Ruth Westheimer (born June 4, 1928) is an American sex therapist, media personality, and author. Best known as Dr. Ruth, the New York Times described her as "a cultural icon in the 1980s. The Sister Wendy of sexuality, she ushered in the new age of freer, franker talk about sex on radio and television—and was endlessly parodied for her limitless enthusiasm and for having an accent only a psychologist could have."[1]

Contents

Biography

Westheimer was born Karola Ruth Siegel in Frankfurt, Germany, the only child of Orthodox Jews, Julius Siegel and Irma Siegel née Hanauer. In January 1939 she was sent to Switzerland by her mother and grandmother after her father was taken by the Nazis.[2][3][4] There she came of age in an orphanage, and stopped receiving her parents' letters in September 1941. In 1945, Westheimer learned that her parents had been killed in the Holocaust, possibly at the Auschwitz concentration camp.[4][3]

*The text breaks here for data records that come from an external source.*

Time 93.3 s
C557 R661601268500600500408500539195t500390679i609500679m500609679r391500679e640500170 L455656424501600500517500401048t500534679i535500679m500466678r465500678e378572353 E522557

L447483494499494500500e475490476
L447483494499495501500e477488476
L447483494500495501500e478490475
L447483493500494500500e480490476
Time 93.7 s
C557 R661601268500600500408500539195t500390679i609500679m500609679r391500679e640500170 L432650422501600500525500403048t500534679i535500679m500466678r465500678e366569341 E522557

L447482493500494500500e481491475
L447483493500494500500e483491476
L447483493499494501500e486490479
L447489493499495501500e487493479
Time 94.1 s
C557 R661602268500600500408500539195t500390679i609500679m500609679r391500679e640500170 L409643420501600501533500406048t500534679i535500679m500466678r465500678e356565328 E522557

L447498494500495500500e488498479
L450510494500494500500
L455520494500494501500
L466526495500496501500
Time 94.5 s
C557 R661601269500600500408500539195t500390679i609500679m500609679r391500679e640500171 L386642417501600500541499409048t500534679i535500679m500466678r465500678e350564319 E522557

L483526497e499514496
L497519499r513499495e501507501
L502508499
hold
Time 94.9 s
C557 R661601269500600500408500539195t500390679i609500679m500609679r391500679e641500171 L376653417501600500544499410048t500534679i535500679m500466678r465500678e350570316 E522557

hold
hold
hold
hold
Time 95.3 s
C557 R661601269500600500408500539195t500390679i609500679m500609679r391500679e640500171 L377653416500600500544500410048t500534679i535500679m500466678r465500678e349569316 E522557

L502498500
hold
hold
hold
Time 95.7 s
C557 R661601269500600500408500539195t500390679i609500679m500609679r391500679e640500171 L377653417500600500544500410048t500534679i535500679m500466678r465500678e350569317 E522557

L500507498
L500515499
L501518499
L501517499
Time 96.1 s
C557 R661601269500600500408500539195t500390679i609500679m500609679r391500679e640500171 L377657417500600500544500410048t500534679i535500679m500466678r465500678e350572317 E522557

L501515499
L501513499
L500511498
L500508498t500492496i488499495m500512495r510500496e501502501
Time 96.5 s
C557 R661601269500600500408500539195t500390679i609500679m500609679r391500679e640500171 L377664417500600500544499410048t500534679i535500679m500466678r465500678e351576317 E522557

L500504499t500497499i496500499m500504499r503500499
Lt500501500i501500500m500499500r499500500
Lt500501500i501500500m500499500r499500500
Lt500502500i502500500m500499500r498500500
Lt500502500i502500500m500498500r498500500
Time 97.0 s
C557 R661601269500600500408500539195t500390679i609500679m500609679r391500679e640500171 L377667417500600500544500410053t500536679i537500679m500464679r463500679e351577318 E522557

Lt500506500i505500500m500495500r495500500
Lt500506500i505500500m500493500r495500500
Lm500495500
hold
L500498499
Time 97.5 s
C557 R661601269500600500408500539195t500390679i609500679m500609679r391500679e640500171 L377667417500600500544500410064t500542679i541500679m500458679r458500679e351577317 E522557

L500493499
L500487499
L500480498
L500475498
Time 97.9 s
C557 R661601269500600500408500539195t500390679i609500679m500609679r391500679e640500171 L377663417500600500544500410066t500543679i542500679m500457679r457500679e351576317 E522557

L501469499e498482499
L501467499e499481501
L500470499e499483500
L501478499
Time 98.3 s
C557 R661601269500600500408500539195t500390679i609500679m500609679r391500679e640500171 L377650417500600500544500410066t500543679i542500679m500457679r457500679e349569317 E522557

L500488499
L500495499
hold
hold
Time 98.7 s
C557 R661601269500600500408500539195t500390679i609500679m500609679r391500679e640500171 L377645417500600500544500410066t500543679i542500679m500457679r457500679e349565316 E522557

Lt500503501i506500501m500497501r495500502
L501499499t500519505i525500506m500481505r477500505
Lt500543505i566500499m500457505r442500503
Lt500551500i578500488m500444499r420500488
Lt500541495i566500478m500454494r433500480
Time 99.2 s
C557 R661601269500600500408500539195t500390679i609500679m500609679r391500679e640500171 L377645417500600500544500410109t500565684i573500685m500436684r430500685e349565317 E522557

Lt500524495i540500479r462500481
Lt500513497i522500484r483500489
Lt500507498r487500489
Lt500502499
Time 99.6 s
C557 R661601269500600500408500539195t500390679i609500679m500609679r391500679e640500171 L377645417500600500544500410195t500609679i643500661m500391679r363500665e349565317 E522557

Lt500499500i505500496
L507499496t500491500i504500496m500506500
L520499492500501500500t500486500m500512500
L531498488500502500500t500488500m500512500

Westheimer decided to immigrate to the British Mandate of Palestine. There, at 17, she "first had sexual intercourse on a starry night, in a haystack—without contraception." She later told the New York Times that "I am not happy about that, but I know much better now and so does everyone who listens to my radio program."[4] Westheimer joined the Haganah in Jerusalem. Despite her diminutive height (4'7"),[4] she was trained as a scout and sharpshooter.[2] Westheimer was seriously wounded in action by an exploding shell during the Israeli War of Independence in 1948, and it was several months before she was able to walk again.[5][3]

In 1950, Westheimer moved to France, where she studied and then taught psychology at the University of Paris. In 1956, she immigrated to the United States, settling in Washington Heights, Manhattan.[6] She still lives in the "cluttered three-bedroom apartment in Washington Heights where she raised her two children and became famous, in that order," because the two synagogues she belongs to, the YMHA she was president of for three years, and a "still sizable community of German Jewish World War II refugees" remain in the neighborhood.[6] She is multilingual, speaking English, German, French, and Hebrew.

She earned a master's degree in sociology from The New School[7] and an Ed.D. from Teachers College, Columbia University. She completed post-doctoral work in human sexuality at New York-Presbyterian Hospital, training with pioneer sex therapist Helen Singer Kaplan.[3]

Westheimer has written several books on human sexuality, including Dr. Ruth's Encyclopedia of Sex and Sex for Dummies. The full version of Dr. Ruth's Encyclopedia of Sex is currently available online. [8]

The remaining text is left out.